Le cloporte n’est pas seul dans ce cas. Dans la nature, la respiration prend des formes très variées : Les concombres de mer absorbent l’oxygène par… leur anus. Certaines tortues peuvent, en hibernation, capter l’oxygène dissous dans l’eau grâce à leur cloaque. Moralité : ce que nous trouvons « bizarre » est simplement une autre solution évolutive au même problème.
Ce que ces adaptations nous enseignent
L’oxygène, pour quasiment toute espèce sur terre est vital, enfin presque tous… Henneguya salminicola, un cnidaire microscopique (proche des méduses et coraux), identifié en 2020 comme le premier animal métazoaire connu ne possédant absolument aucun gène lié à la respiration aérobie. Autrement dit, il n’a pas besoin d’oxygène.

Le ver de terre avance sans bruit, transforme la terre, l’aère et la fertilise… tout ceci sans poumons. Il respire par sa peau. Comme le cloporte, cela exige une humidité permanente. Alors quand la pluie nous mouille, pour lui chaque goutte d’eau est un souffle, chaque brume une promesse de survie.

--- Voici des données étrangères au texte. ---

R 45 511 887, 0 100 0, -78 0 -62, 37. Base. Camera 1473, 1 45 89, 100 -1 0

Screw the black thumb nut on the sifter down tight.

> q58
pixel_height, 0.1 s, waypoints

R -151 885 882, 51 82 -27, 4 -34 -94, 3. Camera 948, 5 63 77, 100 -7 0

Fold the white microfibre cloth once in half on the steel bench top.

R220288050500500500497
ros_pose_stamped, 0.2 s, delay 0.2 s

Les dipneustes, des poissons possèdent des poumons. Leur existence conte l’histoire de l’évolution qui mena l’ancien monde aquatique vers la terre ferme.

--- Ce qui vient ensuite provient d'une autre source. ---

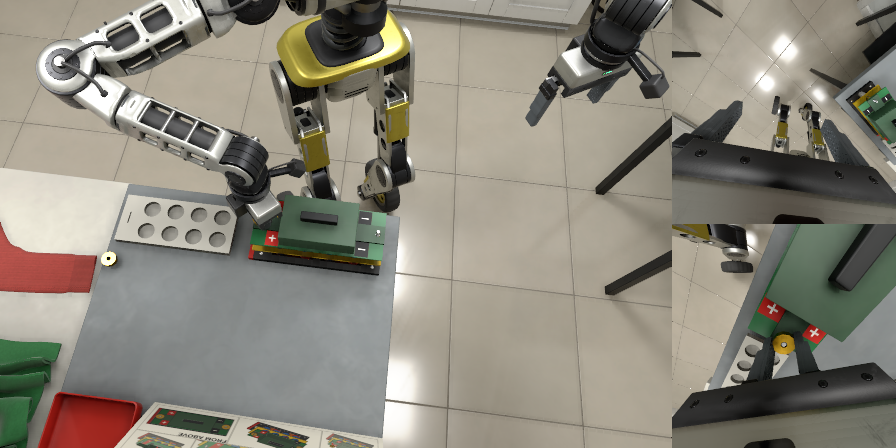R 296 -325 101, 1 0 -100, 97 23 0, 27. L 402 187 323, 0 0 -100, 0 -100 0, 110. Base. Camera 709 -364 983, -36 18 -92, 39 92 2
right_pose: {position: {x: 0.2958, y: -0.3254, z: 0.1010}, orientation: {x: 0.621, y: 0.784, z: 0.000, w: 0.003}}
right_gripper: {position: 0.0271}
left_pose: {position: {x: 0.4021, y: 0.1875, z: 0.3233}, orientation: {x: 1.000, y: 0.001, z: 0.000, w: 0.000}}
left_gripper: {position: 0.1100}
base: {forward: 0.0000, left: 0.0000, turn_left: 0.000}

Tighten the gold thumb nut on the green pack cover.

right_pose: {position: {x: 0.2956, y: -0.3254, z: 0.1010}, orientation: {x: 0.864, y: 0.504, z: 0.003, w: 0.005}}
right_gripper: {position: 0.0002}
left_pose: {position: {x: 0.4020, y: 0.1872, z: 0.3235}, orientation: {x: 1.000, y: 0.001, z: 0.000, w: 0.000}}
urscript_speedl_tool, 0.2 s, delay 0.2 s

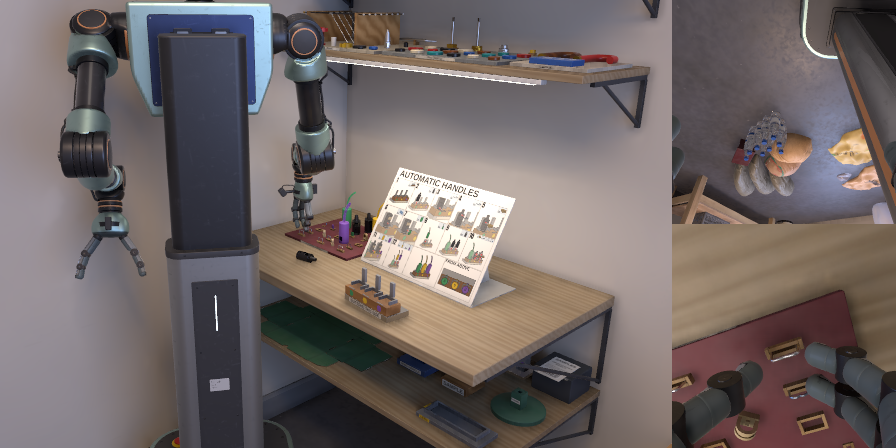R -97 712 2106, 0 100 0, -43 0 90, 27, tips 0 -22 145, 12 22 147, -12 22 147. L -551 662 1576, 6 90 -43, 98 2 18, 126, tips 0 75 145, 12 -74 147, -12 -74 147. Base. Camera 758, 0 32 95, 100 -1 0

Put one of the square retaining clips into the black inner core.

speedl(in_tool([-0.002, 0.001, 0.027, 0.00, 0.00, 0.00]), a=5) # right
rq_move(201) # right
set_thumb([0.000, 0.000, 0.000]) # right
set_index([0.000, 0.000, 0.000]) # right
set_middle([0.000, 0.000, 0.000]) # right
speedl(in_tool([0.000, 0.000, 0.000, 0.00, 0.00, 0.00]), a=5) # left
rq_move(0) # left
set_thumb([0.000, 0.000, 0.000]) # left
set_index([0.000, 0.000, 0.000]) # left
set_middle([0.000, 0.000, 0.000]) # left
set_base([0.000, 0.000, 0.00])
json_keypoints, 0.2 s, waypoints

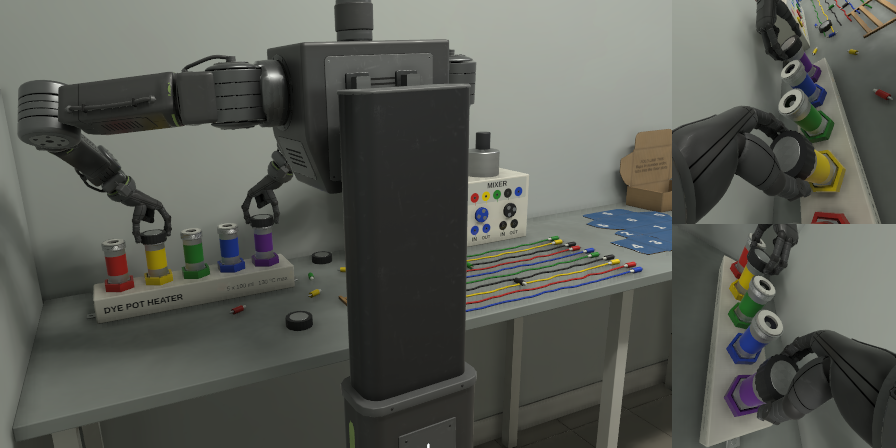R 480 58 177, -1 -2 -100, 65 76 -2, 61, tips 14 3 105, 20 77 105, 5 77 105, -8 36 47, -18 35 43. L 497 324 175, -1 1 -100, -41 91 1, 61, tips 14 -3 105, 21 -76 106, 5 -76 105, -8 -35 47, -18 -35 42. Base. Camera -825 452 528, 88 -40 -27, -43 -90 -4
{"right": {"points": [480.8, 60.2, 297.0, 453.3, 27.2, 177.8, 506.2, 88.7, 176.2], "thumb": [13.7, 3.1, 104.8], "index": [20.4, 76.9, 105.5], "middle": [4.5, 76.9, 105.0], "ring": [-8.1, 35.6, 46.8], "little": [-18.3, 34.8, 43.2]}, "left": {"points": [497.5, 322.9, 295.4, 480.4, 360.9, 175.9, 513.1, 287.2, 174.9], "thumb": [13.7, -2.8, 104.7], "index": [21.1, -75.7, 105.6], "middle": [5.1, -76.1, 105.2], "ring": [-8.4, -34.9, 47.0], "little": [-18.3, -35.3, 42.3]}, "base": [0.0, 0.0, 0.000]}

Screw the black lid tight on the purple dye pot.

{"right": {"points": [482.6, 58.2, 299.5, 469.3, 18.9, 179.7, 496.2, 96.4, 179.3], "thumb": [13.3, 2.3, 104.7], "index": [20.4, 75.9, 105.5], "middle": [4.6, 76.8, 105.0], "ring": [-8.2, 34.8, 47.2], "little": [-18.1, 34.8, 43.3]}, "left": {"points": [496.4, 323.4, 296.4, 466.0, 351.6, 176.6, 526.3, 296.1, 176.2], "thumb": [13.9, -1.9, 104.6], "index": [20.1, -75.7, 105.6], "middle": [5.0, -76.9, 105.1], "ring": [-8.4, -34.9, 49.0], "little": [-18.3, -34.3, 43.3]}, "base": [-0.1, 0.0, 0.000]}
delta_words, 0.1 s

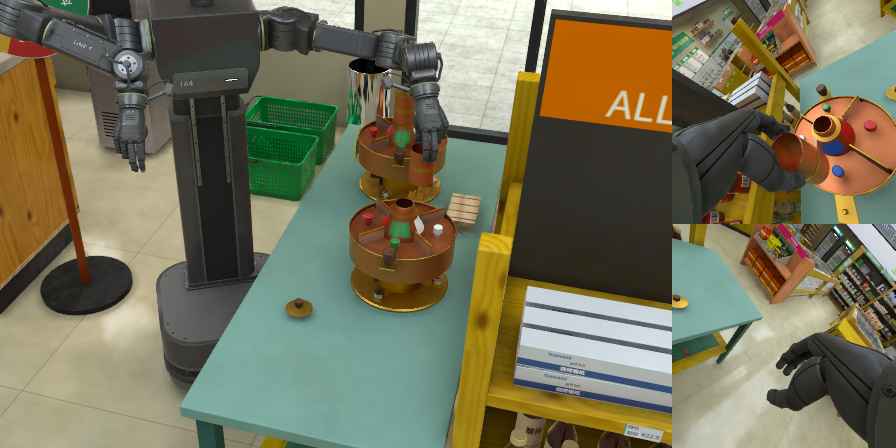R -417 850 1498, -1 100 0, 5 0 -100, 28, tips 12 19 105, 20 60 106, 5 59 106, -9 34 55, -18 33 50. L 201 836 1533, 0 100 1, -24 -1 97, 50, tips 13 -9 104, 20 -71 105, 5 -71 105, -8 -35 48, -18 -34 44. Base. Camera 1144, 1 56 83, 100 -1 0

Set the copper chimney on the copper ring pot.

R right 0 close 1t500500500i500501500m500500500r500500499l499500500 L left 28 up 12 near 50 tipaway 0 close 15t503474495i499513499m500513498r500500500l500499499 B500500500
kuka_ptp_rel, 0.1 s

D’autres poissons, comme les gouramis ou les poissons grimpants, ont développé des organes labyrinthiques leur permettant d’absorber l’air atmosphérique directement. Dans les zones pauvres en oxygène, ils deviennent des funambules respiratoires, à la frontière des deux mondes.
Et l’humain dans tout ça ?
L’humanité n’a pas fait mieux que de s’adapter. Sur une moyenne de 12 à 15 cycles respiratoires chaque minute, nous respirons naturellement sur terre.

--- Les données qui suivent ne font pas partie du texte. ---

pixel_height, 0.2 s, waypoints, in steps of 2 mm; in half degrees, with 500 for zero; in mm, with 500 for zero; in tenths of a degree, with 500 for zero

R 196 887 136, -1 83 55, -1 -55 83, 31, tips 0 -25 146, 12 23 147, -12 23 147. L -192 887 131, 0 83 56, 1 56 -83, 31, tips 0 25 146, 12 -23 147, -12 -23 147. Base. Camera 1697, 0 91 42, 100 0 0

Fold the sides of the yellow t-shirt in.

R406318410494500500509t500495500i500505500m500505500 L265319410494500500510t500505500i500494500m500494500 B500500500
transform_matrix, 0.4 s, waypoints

Les Bajau, nomades de la mer d’Asie du Sud-Est, ont une capacité exceptionnelle. Car, depuis plus de mille ans, ces chasseurs-cueilleurs marins dépendent de la nourriture qu’ils collectent lorsqu’ils plongent en grande profondeur.
Ils ont développé une rate qui est devenue exceptionnellement dilatée. Elle optimise l’apnée. Des suites de l’évolution, certains membres restent près de 13 minutes à 60 mètres de profondeur, explique National Geographic.
Les populations andines ou himalayennes vivent à des altitudes où le simple acte d’inspirer devient un exploit quotidien.
Nous ne respirons pas autrement, mais nous apprenons à négocier avec le manque. L’évolution, là encore, avance par stratégies. (Crédits : Elianne Dipp/Pexels)
À travers ces mécanismes, la nature dévoile une leçon fondamentale : il n’existe pas de manière « normale » de respirer. Il n’y a que des solutions, toutes ingénieuses. Le cloporte même en respirant « par les fesses », il contribue à la santé des écosystèmes. Alors, la prochaine fois que vous croiserez un cloporte, rappelez-vous : ce petit animal nous enseigne que la vie trouve toujours un chemin, parfois dans l’inattendu, souvent dans l’invisible.